The Roundtable believes that the high capital cost of SBIC investments will cause a decline in such investments. This decline in SBIC investments may adversely affect essential financing for new and small companies and retard the creation of new jobs by such firms.

Retroactive Application of Merchant Banking Rules

Another troubling aspect of the merchant banking rules is that the proposed capital charge would apply retroactively to all equity investments made under long-standing authorities. The Roundtable strongly believes that this result is an unfair surprise, which penalizes bank holding companies that have made investments in reliance on current law.

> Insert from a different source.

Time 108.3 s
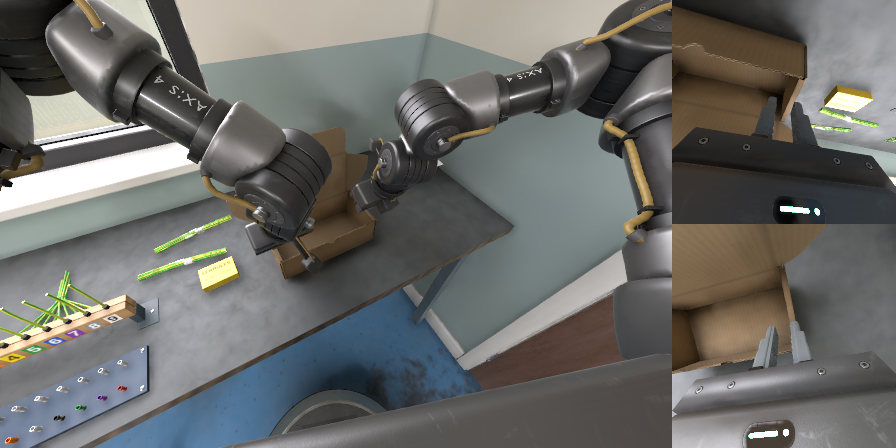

Let us be clear about the consequences of this approach. Investments that have been held for many years in a safe and sound manner, without any suggestion of risk supporting additional capitalization, would now be subject to a significant capital hit. This hit applies even though there has been no change in the actual risk profile of the investment. For example, let us assume that a bank holding company holds the very same investments today as it held prior to the GLB Act. The bank holding company has no intention of engaging in any merchant banking activities under the GLB Act or electing FHC status for that matter. As a result of the merchant banking rules, this same bank holding company will have to retain extra capital to support its pre-existing investments. This result makes no sense.

In practice, the retroactive imposition of a capital charge on pre-existing investments will alter the economics of existing investments of bank holding companies. Investments that at one time were cost-effective and sound would suddenly become unprofitable. This result could cause a fire sale of investments that have become too costly to retain. All of this will occur merely because the Board has changed the rules of the game. The nature of and risk posed by these investments, however, has not changed.

Other Provisions

The merchant banking rules contain several other provisions of concern to the Roundtable. To summarize a few, the merchant banking rules also impose (1) a maximum holding period on FHC investments, which is inconsistent with the plain meaning of the GLB Act; (2) limitations on managing a portfolio company, which are unduly restrictive in light of the language of the GLB Act; (3) recordkeeping and reporting requirements, which impose substantial and unnecessary burdens on FHCs and may require a FHC to disclose prematurely future divestiture plans; and (4) cross-marketing restrictions and restrictions on private equity funds, which are too broad. The Roundtable has addressed these and other troubling provisions in great detail in its comment letter.

Chairman Grams and Chairman Bennett, in conclusion, the Roundtable appreciates the opportunity to provide our comments on this important topic of concern to banking organizations and securities firms, alike. Thank you again for this opportunity. I would be pleased to answer any questions that the Committee might have on this issue.